In deze bodemzaak heeft de rechtbank Den Haag op 12 juli 2023 uitspraak gedaan in een geschil tussen de curator van een gefailleerde jeugdhulpverlener, [bedrijf] B.V., en het Samenwerkingsorgaan Holland Rijnland (HR). De curator vorderde betaling van facturen die door [bedrijf] waren ingediend voor behandelingen die in 2019 zijn uitgevoerd, maar waarvoor geen budgetruimte meer beschikbaar was.
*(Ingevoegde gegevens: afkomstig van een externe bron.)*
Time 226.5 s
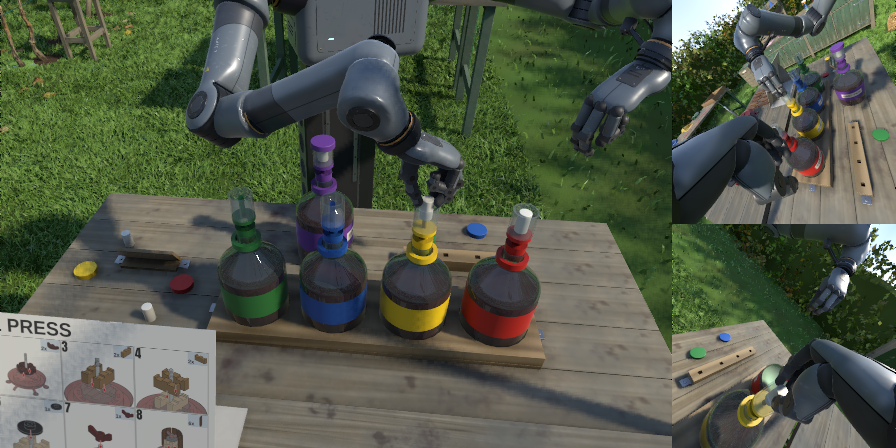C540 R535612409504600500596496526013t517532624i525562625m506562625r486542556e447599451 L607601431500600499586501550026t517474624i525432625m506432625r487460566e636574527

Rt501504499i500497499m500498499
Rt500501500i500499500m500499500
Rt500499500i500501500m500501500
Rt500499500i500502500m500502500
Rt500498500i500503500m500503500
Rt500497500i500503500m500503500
De rechtbank heeft vastgesteld dat de samenwerking tussen [bedrijf] en HR in 2018 begon, waarbij HR budgetten toekende voor de behandeling van cliënten. Voor 2019 was er een budgetplafond van € 180.000 vastgesteld, dat door HR niet overschreden kon worden. De curator stelde dat het budgetplafond te laag was en dat HR onrechtmatig handelde door de facturen niet te betalen. HR betwistte dit en stelde dat het aan de zorgaanbieders was om hun budgetten te bewaken.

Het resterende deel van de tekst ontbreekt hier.